I read somewhere p-name is no longer necessary?
A change in the Microformats parsing spec from a few months ago reduced the cases where parsers would auto-generate a name
property if there wasn't one in the original markup.
Previously, when the name
was autogenerated, people ended up having to add an explicit name
property to the HTML in order to avoid weird broken-looking names. Now that this change is approved and implemented in a couple parsers, things are working a lot better. I believe the Ruby parser has not yet implemented this change, but it's in the Python and PHP ones.
Certainly one option is Mastodon could just remove the p-name
class, since the newer parsers would end up seeing those posts with just the summary
and content
properties.
Since afaik no Microformats consumers have the concept of CW/spoiler posts yet, this does raise the issue of how to provide a good fallback behavior for consumers that don't understand spoiler posts.
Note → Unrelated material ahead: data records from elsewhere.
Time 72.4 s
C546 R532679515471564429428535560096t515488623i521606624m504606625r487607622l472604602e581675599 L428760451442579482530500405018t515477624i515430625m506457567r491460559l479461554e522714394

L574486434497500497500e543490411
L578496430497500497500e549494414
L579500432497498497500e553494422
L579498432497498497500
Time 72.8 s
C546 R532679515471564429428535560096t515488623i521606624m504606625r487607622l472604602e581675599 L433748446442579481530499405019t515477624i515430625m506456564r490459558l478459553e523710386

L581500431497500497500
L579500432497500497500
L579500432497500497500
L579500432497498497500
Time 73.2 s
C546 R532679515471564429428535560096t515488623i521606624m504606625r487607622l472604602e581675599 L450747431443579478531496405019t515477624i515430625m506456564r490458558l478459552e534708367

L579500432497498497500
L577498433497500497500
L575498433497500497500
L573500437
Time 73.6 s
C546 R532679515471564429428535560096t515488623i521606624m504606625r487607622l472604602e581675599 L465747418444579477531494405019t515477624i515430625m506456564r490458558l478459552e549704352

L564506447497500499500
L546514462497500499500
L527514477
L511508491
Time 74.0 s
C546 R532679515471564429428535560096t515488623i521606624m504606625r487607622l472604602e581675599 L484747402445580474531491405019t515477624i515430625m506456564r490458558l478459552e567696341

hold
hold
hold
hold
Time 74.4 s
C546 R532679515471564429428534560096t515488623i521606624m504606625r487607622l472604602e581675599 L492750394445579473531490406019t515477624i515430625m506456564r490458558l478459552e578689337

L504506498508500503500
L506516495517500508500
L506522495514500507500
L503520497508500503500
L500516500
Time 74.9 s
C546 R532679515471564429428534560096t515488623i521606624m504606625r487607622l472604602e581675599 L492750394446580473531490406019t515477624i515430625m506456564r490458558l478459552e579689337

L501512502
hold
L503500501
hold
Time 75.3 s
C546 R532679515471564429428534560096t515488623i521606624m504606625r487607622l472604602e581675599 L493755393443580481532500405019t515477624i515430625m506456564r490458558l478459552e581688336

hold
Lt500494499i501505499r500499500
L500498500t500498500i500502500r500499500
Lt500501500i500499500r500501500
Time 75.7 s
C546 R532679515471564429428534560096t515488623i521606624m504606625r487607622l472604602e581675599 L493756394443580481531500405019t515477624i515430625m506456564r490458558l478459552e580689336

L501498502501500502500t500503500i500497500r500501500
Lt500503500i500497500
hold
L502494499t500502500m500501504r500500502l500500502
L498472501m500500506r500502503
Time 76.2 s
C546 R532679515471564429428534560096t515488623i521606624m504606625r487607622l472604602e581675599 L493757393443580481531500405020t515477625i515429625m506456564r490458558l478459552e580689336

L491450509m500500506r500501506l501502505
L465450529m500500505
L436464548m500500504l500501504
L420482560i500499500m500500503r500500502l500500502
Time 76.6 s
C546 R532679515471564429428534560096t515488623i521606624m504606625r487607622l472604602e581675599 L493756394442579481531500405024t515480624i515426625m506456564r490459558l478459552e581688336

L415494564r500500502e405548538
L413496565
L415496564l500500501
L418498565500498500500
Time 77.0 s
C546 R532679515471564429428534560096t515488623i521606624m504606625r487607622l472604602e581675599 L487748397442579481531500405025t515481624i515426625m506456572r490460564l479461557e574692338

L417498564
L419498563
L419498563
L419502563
My thought with moving the p-name
class to the same element as p-summary
is that the current consumers will see it as an "article", most likely only showing the name of the article. Here's an example of how my site renders comments that have a name (whether or not there is also summary or content)
Similarly, here's what my site shows when I'm replying to a post that has a name:
If the p-name
class is used only for the CW/spoiler preview text, then my site wouldn't show the full content in either the reply context or as a comment, which seems like the safest fallback behavior.